Life required a certain meticulous order; tasks great and small were best performed immediately.

Only when that was done did she open the drawer to retrieve the tiny medal lion, the lone token of her brother she possessed in the world. It looked like a twelve-sided dime nestled amid the silver corn cob holders. Coldwell took it out and pressed it into the palm of her hand, hard enough to make an impression, hard enough to sear her soul.

Benjamin’s death hadn’t seemed real until the intruders arrived. But now it was very real.

The intruders had tripped over themselves trying to describe the church. They were so wedded to the old age, the ways that had dominated for the past two thousand years that the coming age was beyond their vocabulary. Calling the Seven Angels Christian was like calling Christians Jews. Yes, there were intersections, but the Seven Angels were no closer to Christians — or Jews or Muslims — than they were to Buddhists. They recognized the old age had ended and were dedicated to the new.

The words of the Christian Bible did predict the changes to come, for in the old there are always the seeds of the new. But the Christians in their blindness did not know how to interpret the words they themselves held dear.

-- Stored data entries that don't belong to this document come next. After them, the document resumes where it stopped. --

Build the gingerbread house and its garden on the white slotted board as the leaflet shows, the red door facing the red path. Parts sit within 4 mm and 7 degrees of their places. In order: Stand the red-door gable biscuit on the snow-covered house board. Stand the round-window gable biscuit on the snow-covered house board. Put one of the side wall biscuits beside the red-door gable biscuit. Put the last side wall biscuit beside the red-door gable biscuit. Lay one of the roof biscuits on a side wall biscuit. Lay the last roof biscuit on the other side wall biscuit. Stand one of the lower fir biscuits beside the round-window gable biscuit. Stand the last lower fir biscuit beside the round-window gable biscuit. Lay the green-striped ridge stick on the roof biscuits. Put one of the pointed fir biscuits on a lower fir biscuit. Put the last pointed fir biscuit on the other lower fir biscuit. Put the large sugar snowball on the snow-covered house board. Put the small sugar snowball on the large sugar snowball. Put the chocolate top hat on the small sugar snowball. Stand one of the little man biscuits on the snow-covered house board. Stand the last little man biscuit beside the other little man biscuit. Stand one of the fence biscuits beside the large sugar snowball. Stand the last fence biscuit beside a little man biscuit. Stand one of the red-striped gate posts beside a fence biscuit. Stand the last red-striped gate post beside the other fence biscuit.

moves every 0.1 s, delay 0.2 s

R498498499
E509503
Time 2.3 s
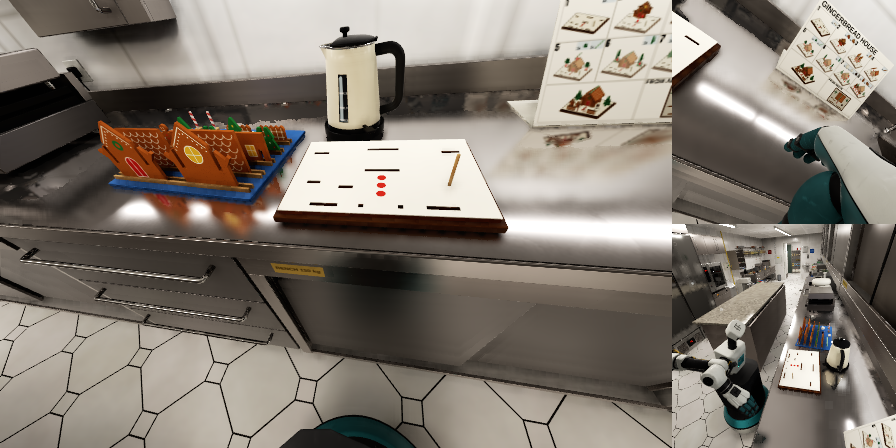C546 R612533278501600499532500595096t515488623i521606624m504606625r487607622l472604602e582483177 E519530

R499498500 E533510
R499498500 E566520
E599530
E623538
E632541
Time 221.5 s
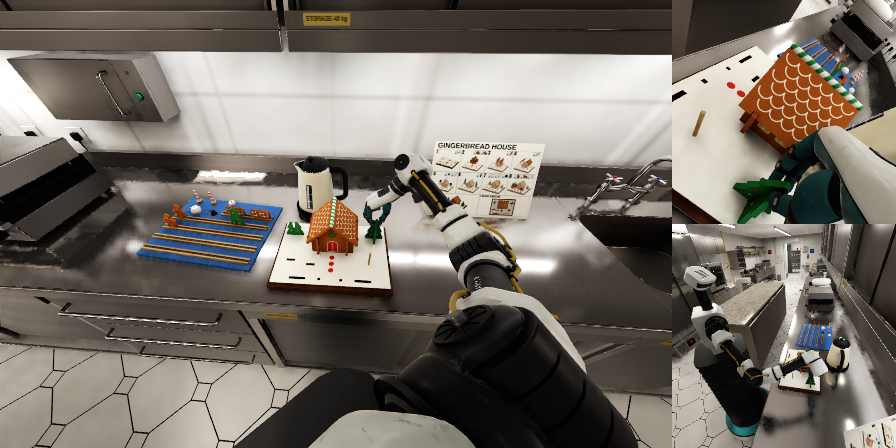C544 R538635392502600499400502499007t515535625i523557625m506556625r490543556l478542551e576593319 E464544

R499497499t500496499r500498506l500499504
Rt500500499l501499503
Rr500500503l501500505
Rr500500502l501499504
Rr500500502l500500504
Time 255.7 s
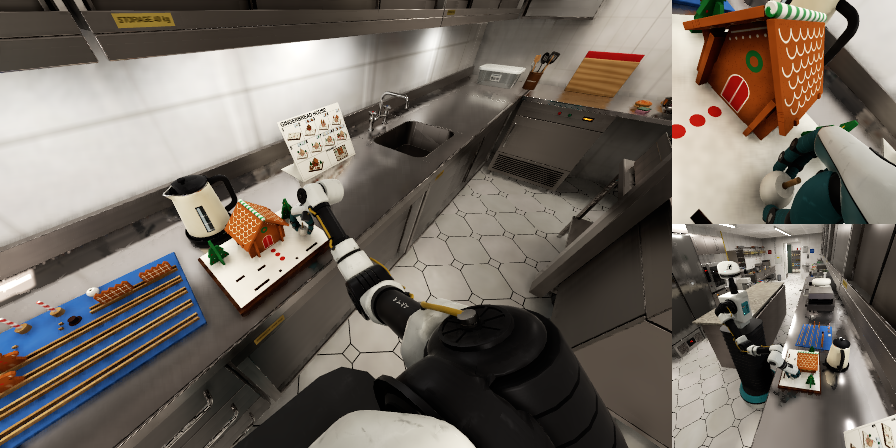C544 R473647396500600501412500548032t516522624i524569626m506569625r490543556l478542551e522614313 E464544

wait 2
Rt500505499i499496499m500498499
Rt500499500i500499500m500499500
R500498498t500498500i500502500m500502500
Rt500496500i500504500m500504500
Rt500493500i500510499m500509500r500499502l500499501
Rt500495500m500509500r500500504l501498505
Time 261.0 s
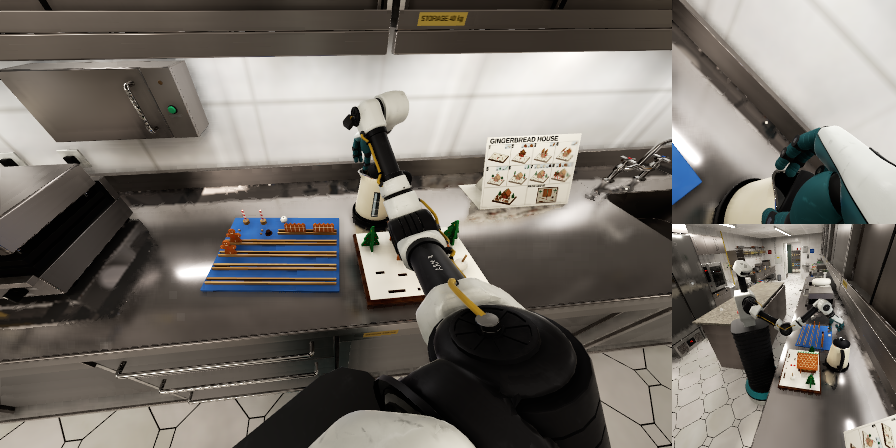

The Book of the Apocalypse mentioned seven vials: seven wars. These would begin in the Holy Land, where the other ages had begun. Before the wars had run their course, all of the old holy places — Jerusalem, Nazareth, Mecca, Medina — would be destroyed just as Jerusalem had been torn asunder to signal the birth of Christianity. All that was required was a spark.

Benjamin was to have provided that spark. But the old resisted the new, dinging selfishly to its ways.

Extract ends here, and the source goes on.